Mr. Trump appears to have lost more money than nearly any other individual American taxpayer, The Times found when it compared his results with detailed information the I.R.S. compiles on an annual sampling of high-income earners. His core business losses in 1990 and 1991 — more than $250 million each year — were more than double those of the nearest taxpayers in the I.R.S. information for those years.

Over all, Mr. Trump lost so much money that he was able to avoid paying income taxes for eight of the 10 years. It is not known whether the I.R.S. later required changes after audits.

The new information also suggests that Mr. Trump’s 1990 collapse might have struck several years earlier if not for his brief side career posing as a corporate raider. From 1986 through 1988, while his core businesses languished under increasingly unsupportable debt, Mr. Trump made millions of dollars in the stock market by suggesting that he was about to take over companies. But the figures show that he lost most, if not all, of those gains after investors stopped taking his takeover talk seriously.

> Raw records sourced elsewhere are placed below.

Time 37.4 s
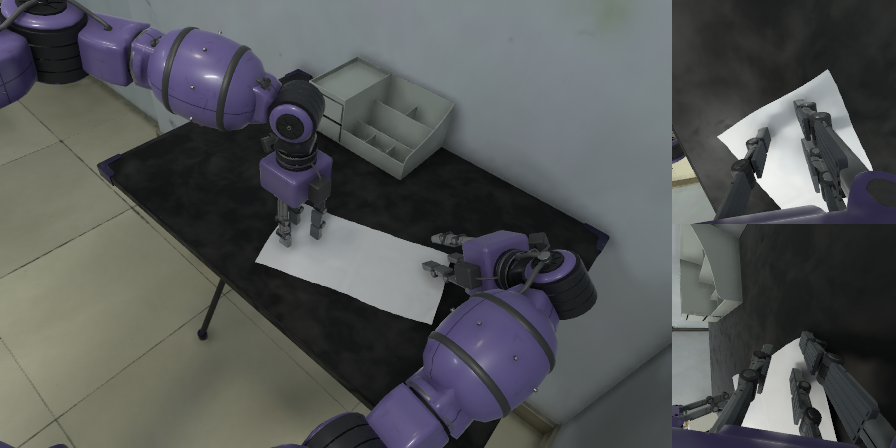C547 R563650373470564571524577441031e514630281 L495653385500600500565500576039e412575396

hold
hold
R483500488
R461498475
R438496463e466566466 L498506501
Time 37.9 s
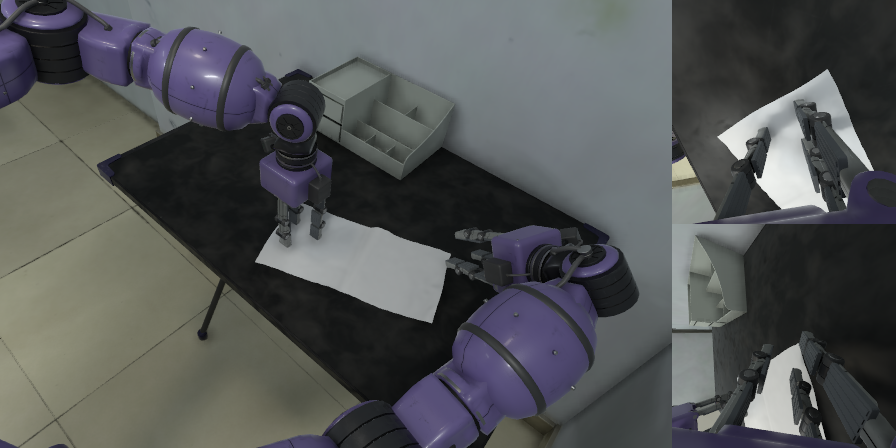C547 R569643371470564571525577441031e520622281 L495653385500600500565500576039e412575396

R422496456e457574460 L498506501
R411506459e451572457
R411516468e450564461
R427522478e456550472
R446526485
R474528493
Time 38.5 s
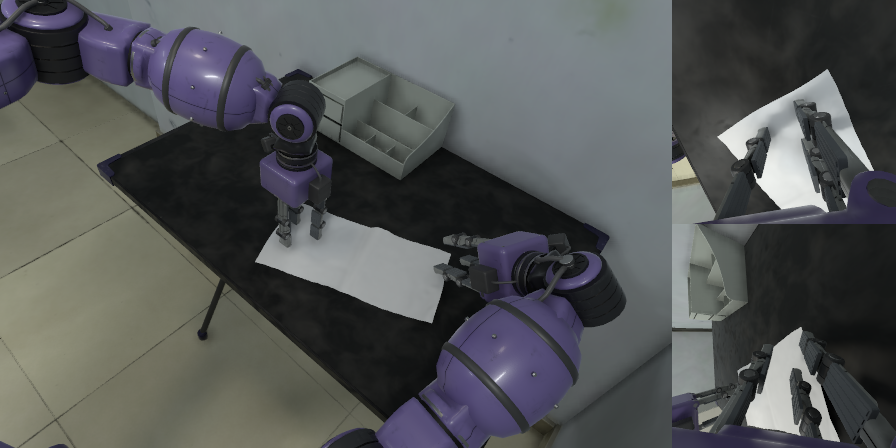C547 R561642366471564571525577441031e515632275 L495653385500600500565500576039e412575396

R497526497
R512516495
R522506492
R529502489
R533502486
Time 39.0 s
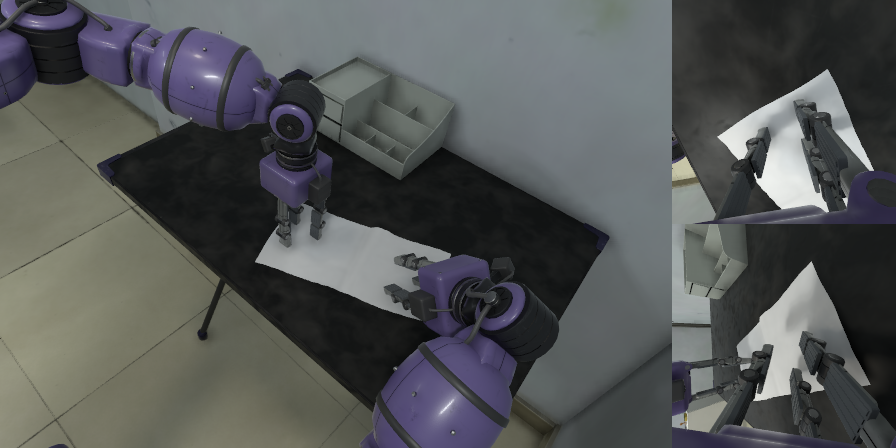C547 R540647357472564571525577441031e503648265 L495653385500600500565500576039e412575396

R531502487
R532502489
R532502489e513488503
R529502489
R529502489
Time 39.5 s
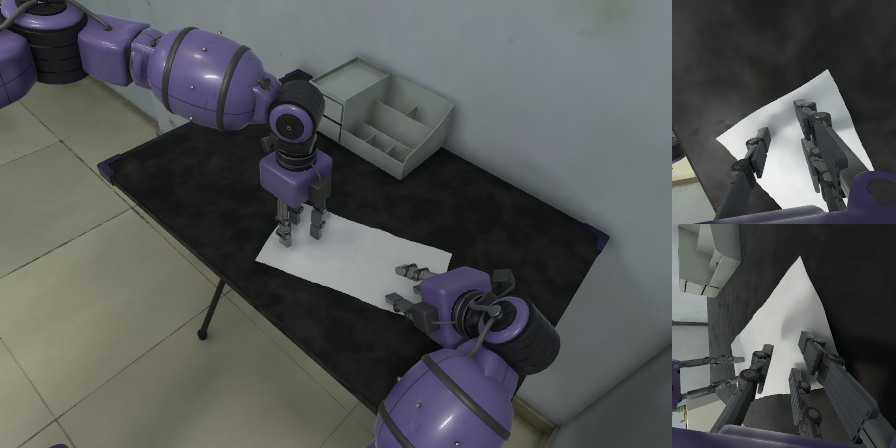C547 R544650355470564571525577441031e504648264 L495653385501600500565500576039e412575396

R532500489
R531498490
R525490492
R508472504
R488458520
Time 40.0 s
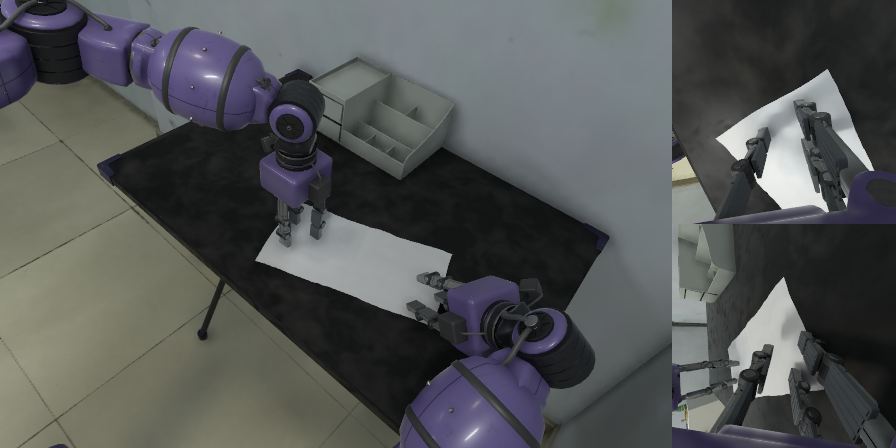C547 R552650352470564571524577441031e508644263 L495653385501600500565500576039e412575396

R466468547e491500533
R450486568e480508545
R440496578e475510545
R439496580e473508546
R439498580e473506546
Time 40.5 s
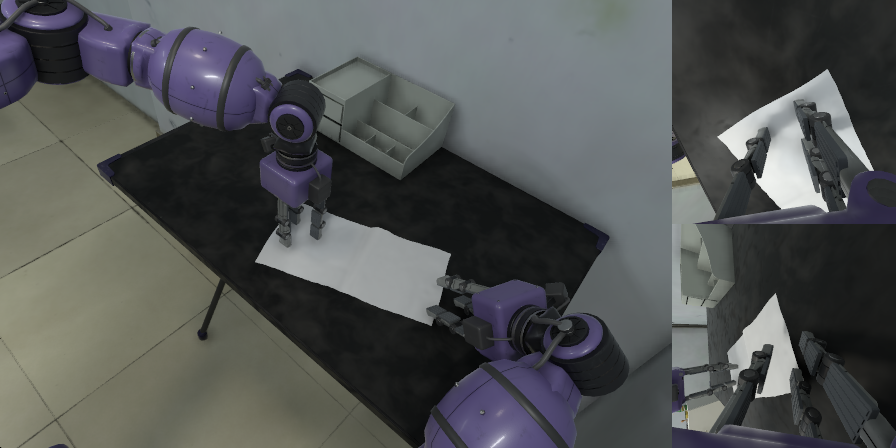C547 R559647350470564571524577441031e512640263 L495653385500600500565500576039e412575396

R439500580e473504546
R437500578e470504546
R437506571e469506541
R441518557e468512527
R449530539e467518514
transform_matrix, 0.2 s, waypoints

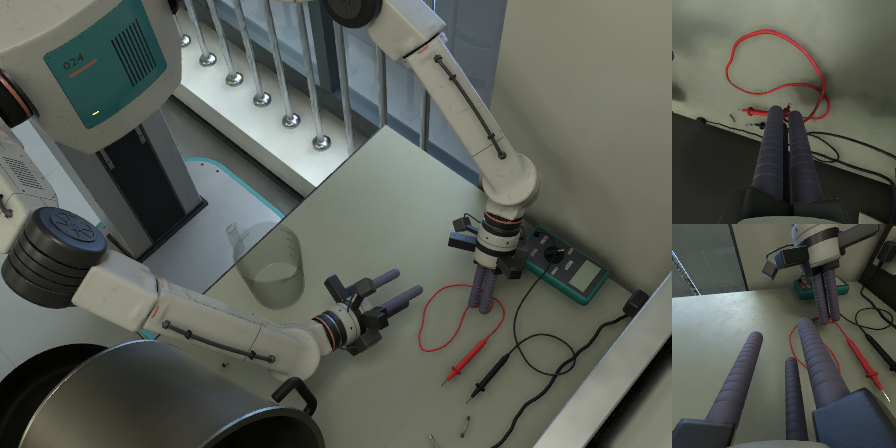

Jennifer Rubin finds five takeaways from the report, and Trump's non-denial of it. Her final point is spot-on:

Finally, do not expect the revelations to dim the Trump cult’s reverence for its leader. If he isn’t really as rich as he said, they will commend him for pulling a fast one (even on voters). If the story is false, it’s one more bit of evidence for their media paranoia. Sadly, the Fox News and talk-radio crowd long ago jettisoned any concerns that they’ve invested their hopes in a con man, someone who has lied and finagled his way through life and into the White House. To admit that would be to recognize they were dupes, victims of another Trump scam. That, they will never do.

The Trump cultists have gone this far and they will go farther. As Matt Ford says, we have not even begun to approach "peak Trump." It's going to be a very long 18 months until the next election.